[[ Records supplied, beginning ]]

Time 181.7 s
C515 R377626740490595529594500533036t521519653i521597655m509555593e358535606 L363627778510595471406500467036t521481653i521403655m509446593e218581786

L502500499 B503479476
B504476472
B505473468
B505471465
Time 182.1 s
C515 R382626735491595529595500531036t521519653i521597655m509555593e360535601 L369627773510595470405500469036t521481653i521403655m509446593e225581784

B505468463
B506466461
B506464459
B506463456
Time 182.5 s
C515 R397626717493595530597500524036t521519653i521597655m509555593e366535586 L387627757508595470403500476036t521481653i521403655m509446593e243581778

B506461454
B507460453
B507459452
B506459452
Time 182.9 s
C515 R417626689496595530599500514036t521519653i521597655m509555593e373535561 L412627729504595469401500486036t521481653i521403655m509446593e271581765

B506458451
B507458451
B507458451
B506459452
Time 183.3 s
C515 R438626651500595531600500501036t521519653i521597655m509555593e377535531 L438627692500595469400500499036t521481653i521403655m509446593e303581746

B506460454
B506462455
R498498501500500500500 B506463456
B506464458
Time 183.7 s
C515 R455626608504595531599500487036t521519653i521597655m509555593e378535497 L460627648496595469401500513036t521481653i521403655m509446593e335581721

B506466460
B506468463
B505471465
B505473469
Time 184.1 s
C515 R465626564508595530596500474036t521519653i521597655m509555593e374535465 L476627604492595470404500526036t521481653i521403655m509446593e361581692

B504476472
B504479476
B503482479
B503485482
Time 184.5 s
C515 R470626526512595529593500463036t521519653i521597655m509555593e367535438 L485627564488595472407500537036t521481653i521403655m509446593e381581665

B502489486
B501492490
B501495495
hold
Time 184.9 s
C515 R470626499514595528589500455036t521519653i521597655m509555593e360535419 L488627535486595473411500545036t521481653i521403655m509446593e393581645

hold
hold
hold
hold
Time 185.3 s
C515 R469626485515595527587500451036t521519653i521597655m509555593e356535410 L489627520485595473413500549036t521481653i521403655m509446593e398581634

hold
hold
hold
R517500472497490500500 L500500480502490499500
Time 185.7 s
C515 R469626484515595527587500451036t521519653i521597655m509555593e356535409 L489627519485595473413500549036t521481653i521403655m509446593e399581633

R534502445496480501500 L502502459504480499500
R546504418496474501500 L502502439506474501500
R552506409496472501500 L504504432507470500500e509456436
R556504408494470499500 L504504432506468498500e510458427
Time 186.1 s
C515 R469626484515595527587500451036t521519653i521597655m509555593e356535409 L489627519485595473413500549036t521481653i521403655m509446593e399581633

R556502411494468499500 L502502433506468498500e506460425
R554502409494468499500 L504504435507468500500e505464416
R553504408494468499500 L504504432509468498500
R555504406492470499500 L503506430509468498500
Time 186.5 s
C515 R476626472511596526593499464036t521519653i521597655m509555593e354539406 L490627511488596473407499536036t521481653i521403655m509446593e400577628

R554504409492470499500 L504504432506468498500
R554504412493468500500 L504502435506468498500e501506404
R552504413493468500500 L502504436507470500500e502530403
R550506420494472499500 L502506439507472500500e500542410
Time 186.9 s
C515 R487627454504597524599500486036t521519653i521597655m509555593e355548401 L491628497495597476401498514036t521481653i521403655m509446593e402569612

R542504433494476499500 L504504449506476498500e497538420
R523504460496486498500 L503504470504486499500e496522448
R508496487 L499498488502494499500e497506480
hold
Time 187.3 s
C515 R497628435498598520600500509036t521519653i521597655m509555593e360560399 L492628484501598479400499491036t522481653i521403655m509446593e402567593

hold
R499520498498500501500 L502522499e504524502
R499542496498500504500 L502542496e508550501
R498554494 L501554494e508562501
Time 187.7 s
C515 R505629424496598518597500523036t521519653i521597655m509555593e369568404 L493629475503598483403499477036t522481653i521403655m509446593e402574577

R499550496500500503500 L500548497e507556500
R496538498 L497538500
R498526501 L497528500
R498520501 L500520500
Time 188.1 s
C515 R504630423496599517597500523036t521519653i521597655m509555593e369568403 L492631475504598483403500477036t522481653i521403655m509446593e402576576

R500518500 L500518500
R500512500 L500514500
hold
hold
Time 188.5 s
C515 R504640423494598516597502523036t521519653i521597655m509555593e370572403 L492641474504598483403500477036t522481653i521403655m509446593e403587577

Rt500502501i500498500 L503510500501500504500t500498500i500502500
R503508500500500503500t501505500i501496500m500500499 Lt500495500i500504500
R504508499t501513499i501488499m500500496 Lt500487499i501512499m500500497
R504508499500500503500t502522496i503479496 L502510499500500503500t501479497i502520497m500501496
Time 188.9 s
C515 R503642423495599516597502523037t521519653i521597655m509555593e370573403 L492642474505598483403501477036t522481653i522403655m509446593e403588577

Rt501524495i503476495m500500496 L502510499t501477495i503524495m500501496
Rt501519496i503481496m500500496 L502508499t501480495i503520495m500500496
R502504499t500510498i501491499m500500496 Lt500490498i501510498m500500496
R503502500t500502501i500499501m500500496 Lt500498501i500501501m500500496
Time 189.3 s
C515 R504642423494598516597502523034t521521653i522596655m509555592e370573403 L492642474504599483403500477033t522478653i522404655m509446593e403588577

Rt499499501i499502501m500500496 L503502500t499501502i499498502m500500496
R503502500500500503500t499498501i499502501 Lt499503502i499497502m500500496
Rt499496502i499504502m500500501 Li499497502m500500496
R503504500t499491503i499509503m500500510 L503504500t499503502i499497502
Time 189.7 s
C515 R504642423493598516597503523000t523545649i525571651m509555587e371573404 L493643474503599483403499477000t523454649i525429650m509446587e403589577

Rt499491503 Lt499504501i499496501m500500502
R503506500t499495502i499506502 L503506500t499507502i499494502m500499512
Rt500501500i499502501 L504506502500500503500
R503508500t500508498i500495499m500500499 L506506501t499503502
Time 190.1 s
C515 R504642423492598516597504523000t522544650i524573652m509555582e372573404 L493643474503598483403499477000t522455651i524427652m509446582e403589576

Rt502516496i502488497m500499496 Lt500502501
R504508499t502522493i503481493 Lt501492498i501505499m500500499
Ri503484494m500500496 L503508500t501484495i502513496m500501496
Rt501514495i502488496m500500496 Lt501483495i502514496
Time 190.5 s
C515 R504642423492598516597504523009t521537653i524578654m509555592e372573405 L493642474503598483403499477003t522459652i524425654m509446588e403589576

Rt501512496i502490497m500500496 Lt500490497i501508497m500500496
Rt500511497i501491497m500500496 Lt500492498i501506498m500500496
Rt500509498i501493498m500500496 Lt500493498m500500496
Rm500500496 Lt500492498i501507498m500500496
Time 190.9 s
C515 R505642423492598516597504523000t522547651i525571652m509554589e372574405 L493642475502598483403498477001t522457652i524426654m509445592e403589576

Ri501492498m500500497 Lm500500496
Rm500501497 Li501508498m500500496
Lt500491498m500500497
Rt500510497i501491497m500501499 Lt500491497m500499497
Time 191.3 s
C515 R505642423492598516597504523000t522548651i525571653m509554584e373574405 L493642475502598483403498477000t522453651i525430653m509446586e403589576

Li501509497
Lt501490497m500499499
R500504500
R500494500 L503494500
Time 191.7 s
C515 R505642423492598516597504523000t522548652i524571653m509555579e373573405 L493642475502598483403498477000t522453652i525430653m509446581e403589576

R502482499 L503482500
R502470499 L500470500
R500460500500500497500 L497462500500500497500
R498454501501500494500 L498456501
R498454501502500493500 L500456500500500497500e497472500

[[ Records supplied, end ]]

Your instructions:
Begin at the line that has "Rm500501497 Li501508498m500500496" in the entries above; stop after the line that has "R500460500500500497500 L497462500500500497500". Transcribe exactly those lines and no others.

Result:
Rm500501497 Li501508498m500500496
Lt500491498m500500497
Rt500510497i501491497m500501499 Lt500491497m500499497
Time 191.3 s
C515 R505642423492598516597504523000t522548651i525571653m509554584e373574405 L493642475502598483403498477000t522453651i525430653m509446586e403589576

Li501509497
Lt501490497m500499499
R500504500
R500494500 L503494500
Time 191.7 s
C515 R505642423492598516597504523000t522548652i524571653m509555579e373573405 L493642475502598483403498477000t522453652i525430653m509446581e403589576

R502482499 L503482500
R502470499 L500470500
R500460500500500497500 L497462500500500497500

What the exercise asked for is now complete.